Crédit : InfoMigrants
Crédit : InfoMigrants

Si de nombreux hommes et femmes politiques en Europe semblent inquiets – voire effrayés – par l’impact des vagues migratoires sur l’économie de leur pays, de nombreux économistes se montrent, eux, moins méfiants.

Et si les milliers de migrants déferlant sur les côtes européennes étaient un atout pour notre Vieux continent ? C’est en tous cas ce que pensent de nombreux économistes interrogés sur le sujet. La Commission européenne a récemment estimé que "si [l’afflux de réfugiés] est géré correctement, [il] pourrait avoir un léger effet favorable sur la croissance dans le court et le moyen terme".

C’est peu ou prou ce que pense Jean-Christophe Dumont, chef de la division chargée des migrations internationales à l’OCDE (organisation de coopération et de développement économique), suite à la publication d’un rapport sur les "perspectives des migrations internationales", en septembre 2016. "La contribution des immigrés à l’économie est supérieure à ce qu’ils reçoivent en termes de prestations sociales ou de dépenses publiques", y est-il écrit.

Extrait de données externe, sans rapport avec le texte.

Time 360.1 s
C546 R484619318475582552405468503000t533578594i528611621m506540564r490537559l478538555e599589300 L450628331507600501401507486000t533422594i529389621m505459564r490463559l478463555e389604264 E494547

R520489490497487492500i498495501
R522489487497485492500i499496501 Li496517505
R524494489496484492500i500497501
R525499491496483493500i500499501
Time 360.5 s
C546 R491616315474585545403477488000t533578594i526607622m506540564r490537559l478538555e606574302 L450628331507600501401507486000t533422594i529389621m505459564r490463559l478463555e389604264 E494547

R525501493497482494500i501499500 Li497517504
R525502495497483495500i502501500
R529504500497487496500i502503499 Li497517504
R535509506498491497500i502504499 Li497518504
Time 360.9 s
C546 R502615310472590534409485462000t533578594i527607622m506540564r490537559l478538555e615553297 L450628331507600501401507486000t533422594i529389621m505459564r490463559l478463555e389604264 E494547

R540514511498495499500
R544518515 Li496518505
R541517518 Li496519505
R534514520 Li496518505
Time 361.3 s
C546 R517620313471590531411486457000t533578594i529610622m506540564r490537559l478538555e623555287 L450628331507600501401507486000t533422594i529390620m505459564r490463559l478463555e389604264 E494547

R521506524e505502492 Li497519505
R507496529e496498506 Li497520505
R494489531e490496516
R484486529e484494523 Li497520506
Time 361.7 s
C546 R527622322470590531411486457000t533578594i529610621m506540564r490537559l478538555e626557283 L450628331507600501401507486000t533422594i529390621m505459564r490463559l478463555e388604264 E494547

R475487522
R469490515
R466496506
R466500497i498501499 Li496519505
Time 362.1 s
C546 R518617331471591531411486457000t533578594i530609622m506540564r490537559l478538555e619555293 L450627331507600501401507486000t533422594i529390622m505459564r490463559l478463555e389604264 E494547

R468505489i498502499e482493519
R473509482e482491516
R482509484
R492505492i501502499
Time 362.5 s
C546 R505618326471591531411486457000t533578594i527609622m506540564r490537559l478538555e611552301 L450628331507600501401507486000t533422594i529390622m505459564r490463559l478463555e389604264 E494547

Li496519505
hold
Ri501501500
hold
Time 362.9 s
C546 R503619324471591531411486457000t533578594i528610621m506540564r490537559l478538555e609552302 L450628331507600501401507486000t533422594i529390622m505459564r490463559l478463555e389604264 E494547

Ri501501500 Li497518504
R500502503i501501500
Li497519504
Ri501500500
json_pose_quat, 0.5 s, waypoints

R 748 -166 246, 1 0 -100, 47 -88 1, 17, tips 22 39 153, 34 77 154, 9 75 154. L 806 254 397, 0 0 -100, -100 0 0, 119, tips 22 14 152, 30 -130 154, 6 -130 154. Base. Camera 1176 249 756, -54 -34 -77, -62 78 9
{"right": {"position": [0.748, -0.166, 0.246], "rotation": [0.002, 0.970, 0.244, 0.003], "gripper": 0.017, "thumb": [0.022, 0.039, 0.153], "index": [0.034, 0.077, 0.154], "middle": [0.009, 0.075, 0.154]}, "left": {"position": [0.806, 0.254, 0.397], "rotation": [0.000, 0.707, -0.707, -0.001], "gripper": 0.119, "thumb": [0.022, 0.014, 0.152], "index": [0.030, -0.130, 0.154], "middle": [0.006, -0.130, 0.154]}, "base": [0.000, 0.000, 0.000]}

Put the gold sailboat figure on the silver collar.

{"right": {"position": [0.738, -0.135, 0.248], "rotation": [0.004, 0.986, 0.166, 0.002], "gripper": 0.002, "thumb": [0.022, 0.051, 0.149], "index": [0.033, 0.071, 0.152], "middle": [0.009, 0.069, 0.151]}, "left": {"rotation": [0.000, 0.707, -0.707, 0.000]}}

Pour la plupart des économistes, donc, l’idée est de faire un pari sur l’avenir : augmenter les dépenses publiques, investir dans des structures d’accueil, dans des politiques sociales, pour créer à moyen terme de l’emploi. Une fois intégrée, cette nouvelle main d’œuvre immigrée se loge, consomme et donc participe au dynamisme économique du pays. Elle répond aussi à de nombreuses offres de métiers non pourvues dans les pays européens (comme dans le secteur ouvrier, le secteur du BTP, les métiers de l’artisanat, les aides à domicile…)

En résumé, et selon un rapport publié en mai 2016 par l’ONG américaine d’aide aux réfugiés Tent et le think tank Open Political Economy Network (OPEN), "chaque euro dépensé à accueillir des demandeurs d’asile peut en rapporter deux en cinq ans".